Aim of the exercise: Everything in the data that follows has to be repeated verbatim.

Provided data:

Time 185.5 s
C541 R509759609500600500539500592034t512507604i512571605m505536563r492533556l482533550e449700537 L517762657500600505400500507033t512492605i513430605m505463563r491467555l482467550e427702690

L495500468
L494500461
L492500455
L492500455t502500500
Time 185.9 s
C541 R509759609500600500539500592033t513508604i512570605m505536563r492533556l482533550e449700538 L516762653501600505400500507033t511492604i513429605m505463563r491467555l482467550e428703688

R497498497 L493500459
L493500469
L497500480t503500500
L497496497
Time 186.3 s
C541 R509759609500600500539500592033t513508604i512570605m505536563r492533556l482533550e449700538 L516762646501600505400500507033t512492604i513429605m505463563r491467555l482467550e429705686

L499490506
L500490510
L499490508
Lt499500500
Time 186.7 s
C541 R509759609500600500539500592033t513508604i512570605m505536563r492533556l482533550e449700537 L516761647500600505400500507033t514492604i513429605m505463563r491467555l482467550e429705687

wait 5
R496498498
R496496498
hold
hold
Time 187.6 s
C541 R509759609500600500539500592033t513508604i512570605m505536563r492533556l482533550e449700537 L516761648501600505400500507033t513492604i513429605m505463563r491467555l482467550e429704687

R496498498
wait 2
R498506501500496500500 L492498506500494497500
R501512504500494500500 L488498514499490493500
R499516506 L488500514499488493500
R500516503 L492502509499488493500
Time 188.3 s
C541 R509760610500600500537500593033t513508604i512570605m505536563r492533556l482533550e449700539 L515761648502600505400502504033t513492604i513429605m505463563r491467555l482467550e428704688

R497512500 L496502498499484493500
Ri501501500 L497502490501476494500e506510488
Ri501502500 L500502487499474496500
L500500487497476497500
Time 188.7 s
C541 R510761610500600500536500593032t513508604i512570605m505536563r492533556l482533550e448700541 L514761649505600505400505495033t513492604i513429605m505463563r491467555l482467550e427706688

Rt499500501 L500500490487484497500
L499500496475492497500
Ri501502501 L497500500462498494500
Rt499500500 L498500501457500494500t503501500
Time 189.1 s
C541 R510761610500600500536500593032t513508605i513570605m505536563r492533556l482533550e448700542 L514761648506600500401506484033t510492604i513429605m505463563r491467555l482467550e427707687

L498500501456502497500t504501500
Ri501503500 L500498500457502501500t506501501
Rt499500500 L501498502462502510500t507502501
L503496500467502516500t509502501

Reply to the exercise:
Time 185.5 s
C541 R509759609500600500539500592034t512507604i512571605m505536563r492533556l482533550e449700537 L517762657500600505400500507033t512492605i513430605m505463563r491467555l482467550e427702690

L495500468
L494500461
L492500455
L492500455t502500500
Time 185.9 s
C541 R509759609500600500539500592033t513508604i512570605m505536563r492533556l482533550e449700538 L516762653501600505400500507033t511492604i513429605m505463563r491467555l482467550e428703688

R497498497 L493500459
L493500469
L497500480t503500500
L497496497
Time 186.3 s
C541 R509759609500600500539500592033t513508604i512570605m505536563r492533556l482533550e449700538 L516762646501600505400500507033t512492604i513429605m505463563r491467555l482467550e429705686

L499490506
L500490510
L499490508
Lt499500500
Time 186.7 s
C541 R509759609500600500539500592033t513508604i512570605m505536563r492533556l482533550e449700537 L516761647500600505400500507033t514492604i513429605m505463563r491467555l482467550e429705687

wait 5
R496498498
R496496498
hold
hold
Time 187.6 s
C541 R509759609500600500539500592033t513508604i512570605m505536563r492533556l482533550e449700537 L516761648501600505400500507033t513492604i513429605m505463563r491467555l482467550e429704687

R496498498
wait 2
R498506501500496500500 L492498506500494497500
R501512504500494500500 L488498514499490493500
R499516506 L488500514499488493500
R500516503 L492502509499488493500
Time 188.3 s
C541 R509760610500600500537500593033t513508604i512570605m505536563r492533556l482533550e449700539 L515761648502600505400502504033t513492604i513429605m505463563r491467555l482467550e428704688

R497512500 L496502498499484493500
Ri501501500 L497502490501476494500e506510488
Ri501502500 L500502487499474496500
L500500487497476497500
Time 188.7 s
C541 R510761610500600500536500593032t513508604i512570605m505536563r492533556l482533550e448700541 L514761649505600505400505495033t513492604i513429605m505463563r491467555l482467550e427706688

Rt499500501 L500500490487484497500
L499500496475492497500
Ri501502501 L497500500462498494500
Rt499500500 L498500501457500494500t503501500
Time 189.1 s
C541 R510761610500600500536500593032t513508605i513570605m505536563r492533556l482533550e448700542 L514761648506600500401506484033t510492604i513429605m505463563r491467555l482467550e427707687

L498500501456502497500t504501500
Ri501503500 L500498500457502501500t506501501
Rt499500500 L501498502462502510500t507502501
L503496500467502516500t509502501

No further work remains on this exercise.